Я проследила за ее взглядом: Каролина смотрела на стопку книг Ильина, лежавшую в кресле. Она присела перед книгами на корточки, провела пальцем по корешкам и повернула ко мне сияющее лицо:
— Неужели это твое? Ну конечно, не Толяна же! О, как я рада! Мне наконец нашлось с кем подружиться! Лариса, ты правда
Она засыпала меня вопросами, а я отвечала на них, не понимая ее восторга (потом-то я все поняла!).
— Антон, слышишь, Антон, — крикнула Каролина мужу, — Лариса, она такая же, как и я! А ты говорил, что я — нонсенс! Нонсенс среди ваших жен! А вот и нет! Вот и не нонсенс!..
— Девочки, мы голодны, — сдержанно произнес Антон, и с лица Каролины слетело выражение блаженного счастья.
— Сейчас, сейчас, — озабоченно сказала она. — Конечно. Ася, Ларочка, вы мне поможете?
На кухне она снова сказала мне:
— О, как я рада!
— Чему вы так радуетесь? — снисходительно удивилась Ася. — Подумаешь, Ильин… У нас на факультете все его читали еще в ксероксе…
— Ой, девочки, какие вы счастливые! Неужели у вас там все были такие… читающие…
— Все, — гордо отозвалась Ася.
— Далеко не все… И к тому же многим это было не в коня корм, — почему-то сердито произнесла я.
— Не меня ли ты имеешь в виду? — тут же уцепилась Анна.
— Не тебя. Мужа своего бывшего.
— Это ты зря. Игорь был образованнейшим человеком.
— Почему — был? — заинтересовалась Каролина.
— Он и сейчас образованнейший, — вздохнула я. — Но от «человека» это как-то отдельно…

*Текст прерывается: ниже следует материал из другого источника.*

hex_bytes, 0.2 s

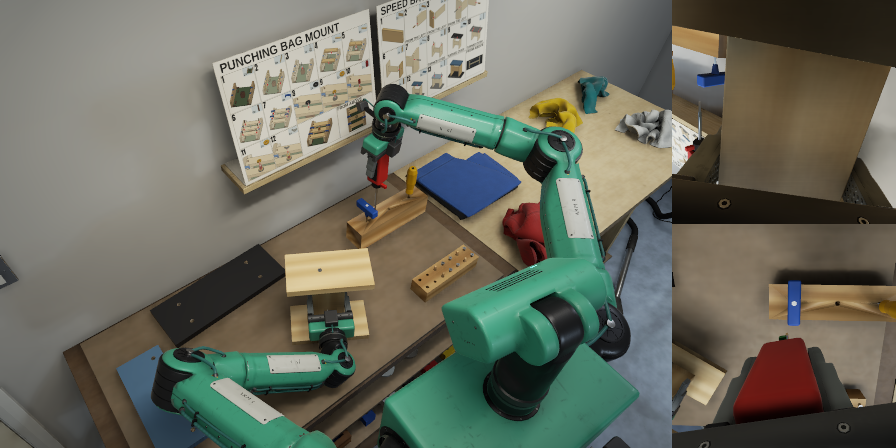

Каролина погладила меня по руке:
— Как хорошо ты сказала, Ларушка. Мы с тобой подружимся, увидишь!..
Только в день своей свадьбы я со всей отчетливостью поняла, что в нашей будущей жизни с Толей мой голос особого значения иметь не будет.
Во-первых, он не разрешил мне пригласить на бракосочетание друзей с моей прежней работы, сказав, что список гостей уже утвержден.
Во-вторых, объявил, что свадьба будет не в ресторане, как я предполагала, а у нас дома в Малаховке и что его особняк — я-то помнила ветхий домишко! — подготовлен к приему гостей, а мои родители и сестра предупреждены.
В-третьих, я намеревалась выйти замуж в красивом, но скромном финском костюме, поскольку белый туалет и фата уже имели место в моей жизни, но Толя, не посоветовавшись со мной, купил мне в каком-то английском магазине роскошное атласное платье, белое как снег. Как ни отнекивалась я от фаты, уверяя, что она к лицу лишь молоденькой девушке, Толя был неумолим: невесты всех его приятелей брачевались при фате, хотя некоторые из них пытались прикрыть ею довольно большой животик…
Наконец, он настоял на том, чтобы меня к бракосочетанию одевала не сестра и не Ася, а жена его друга, например Каролина, поскольку у них так положено.
Толя еще почивал, когда явилась Каролина с букетом «для невесты» — орхидеями, кокетливо обернутыми в целлофан и перевязанными изящной розовой ленточкой, помогла мне облачиться в платье и стала причесывать. Она же посвятила меня в подробности предстоящей процедуры:
— Сперва мы поедем
в ЗАГС, там вас будут снимать на видеопленку. Потом потащимся к памятнику Юрию Долгорукому возлагать веник. Почему мы все ездим к Долгорукому, понятия не имею, так заведено… Затем на Ленинских горах, знаешь, там, где балюстрада, раздавим бутылку шампанского. Снова сядем в машины и на бешеной скорости помчимся в Малаховку. Там тебя наши станут выкупать, набежит полным-полно народу, и Толя начнет всех оделять сотнягами… Тетя Алла, твоя свекровь, твои родители и сестра станут с блюдами в дверях дома…— С какими блюдами? — испугалась я.
— С большими, — невозмутимо отозвалась Каролина. — В них Толины друзья будут класть деньги или драгоценности.
— Мои родные не будут стоять с блюдами, — отрезала я.
— Почему? — пожала плечами Каролина. — Это традиция, в ней нет ничего такого унизительного…
— Все равно не будут.
— Поглядим, — с непонятной интонацией сказала Каролина. — Потом, значит, войдем в хату…
— И начнется пьянка, — безрадостно подхватила я.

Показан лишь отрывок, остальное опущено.